E2B, while younger, has the most mature SDK in the AI sandbox space, with first-class Python and JavaScript/TypeScript clients. Its open-source core and integrations with every major agent framework give it strong ecosystem positioning. The $21M Series A in 2025 signals continued investment in features like secrets vaults and fleet orchestration for managing many agent sandboxes from a single console.
Best For
AI agent executing arbitrary code
E2BWhen agents generate and run code — data analysis, file manipulation, package installation — E2B's kernel-level isolation is essential. FastAPI cannot safely sandbox arbitrary execution.
Serving model inference as an API
FastAPIFastAPI's async performance, automatic OpenAPI docs, and Python-native design make it the clear choice for wrapping model inference in production-grade APIs.
Exposing tools for AI agents via MCP
FastAPIFastAPI-MCP auto-converts your endpoints into MCP-compatible tools with zero configuration. This is the fastest path to making your business logic agent-accessible.
Multi-agent orchestration backend
BothUse FastAPI as the orchestration API that coordinates agents, and E2B as the sandbox where each agent executes its tasks. The two tools are complementary here.
Interactive code playground or notebook
E2BE2B's fast-starting sandboxes with full Linux environments are purpose-built for interactive coding experiences. Many AI coding assistants use E2B for exactly this.
Building a SaaS product API layer
FastAPIFor standard API development — authentication, CRUD operations, webhooks — FastAPI's mature ecosystem, middleware, and documentation tooling are unmatched in Python.
Running untrusted user-submitted code
E2BAny scenario where you cannot trust the code being executed demands E2B-level isolation. Per-execution microVMs prevent kernel exploits and resource abuse.

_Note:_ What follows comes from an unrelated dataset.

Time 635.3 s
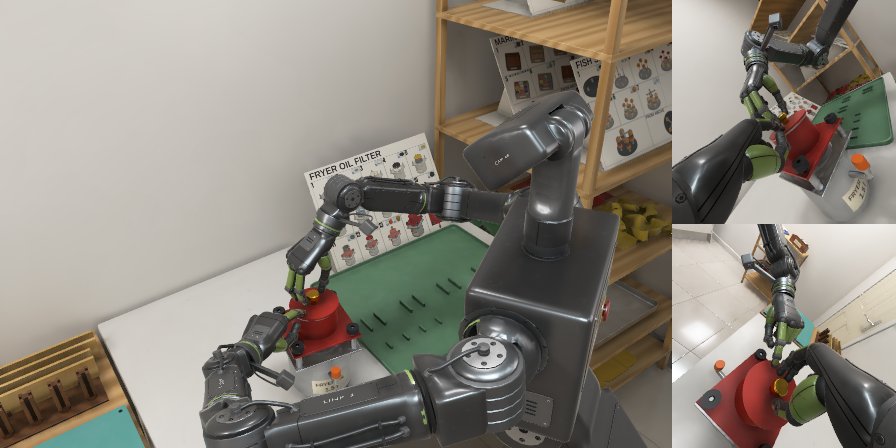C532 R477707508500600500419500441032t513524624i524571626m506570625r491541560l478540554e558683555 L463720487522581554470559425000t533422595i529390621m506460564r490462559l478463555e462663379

Prototyping an agent tool quickly
FastAPIFastAPI lets you go from a Python function to a documented, typed, production-ready API endpoint in minutes — ideal for rapid agent tool development.
The Bottom Line
E2B and FastAPI are not competitors — they are complementary layers in the modern AI agent stack. FastAPI is the framework you use to build the APIs, orchestrate agent workflows, and expose tools via MCP. E2B is the runtime you use when those agents need to execute code safely. Trying to choose one over the other is like choosing between a web server and a database: you probably need both.

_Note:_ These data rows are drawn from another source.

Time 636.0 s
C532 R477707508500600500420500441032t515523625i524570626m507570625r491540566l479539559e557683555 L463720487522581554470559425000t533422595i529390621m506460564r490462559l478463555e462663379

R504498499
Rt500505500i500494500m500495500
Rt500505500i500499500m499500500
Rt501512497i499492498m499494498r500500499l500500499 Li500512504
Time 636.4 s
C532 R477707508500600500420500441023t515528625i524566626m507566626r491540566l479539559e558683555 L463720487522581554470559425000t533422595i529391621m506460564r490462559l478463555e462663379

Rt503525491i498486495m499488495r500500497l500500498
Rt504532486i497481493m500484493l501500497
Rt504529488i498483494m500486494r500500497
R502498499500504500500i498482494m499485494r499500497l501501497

If you are starting an AI project and can only adopt one tool first, start with FastAPI. It is free, widely adopted, and solves the most common need — serving AI capabilities as APIs. Add E2B when your agents need to run arbitrary code, process files, or take real-world actions that require sandboxed isolation. At that point, E2B slots cleanly into your FastAPI-based architecture.
For teams already operating at scale with code-executing agents, the combination of FastAPI as the control plane and E2B as the execution plane is becoming a standard pattern across the industry. With E2B now serving half the Fortune 500 and FastAPI powering the majority of Python AI backends, both tools have earned their positions as foundational infrastructure for the agentic economy.